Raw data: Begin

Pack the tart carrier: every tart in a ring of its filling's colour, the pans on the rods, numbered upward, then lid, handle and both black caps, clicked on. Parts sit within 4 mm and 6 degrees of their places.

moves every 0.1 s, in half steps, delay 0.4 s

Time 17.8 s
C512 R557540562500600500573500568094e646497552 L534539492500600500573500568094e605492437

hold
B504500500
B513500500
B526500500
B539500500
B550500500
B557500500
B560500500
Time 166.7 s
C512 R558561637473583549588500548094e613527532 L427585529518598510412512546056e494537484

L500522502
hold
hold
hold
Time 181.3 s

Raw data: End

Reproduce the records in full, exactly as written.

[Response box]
Pack the tart carrier: every tart in a ring of its filling's colour, the pans on the rods, numbered upward, then lid, handle and both black caps, clicked on. Parts sit within 4 mm and 6 degrees of their places.

moves every 0.1 s, in half steps, delay 0.4 s

Time 17.8 s
C512 R557540562500600500573500568094e646497552 L534539492500600500573500568094e605492437

hold
B504500500
B513500500
B526500500
B539500500
B550500500
B557500500
B560500500
Time 166.7 s
C512 R558561637473583549588500548094e613527532 L427585529518598510412512546056e494537484

L500522502
hold
hold
hold
Time 181.3 s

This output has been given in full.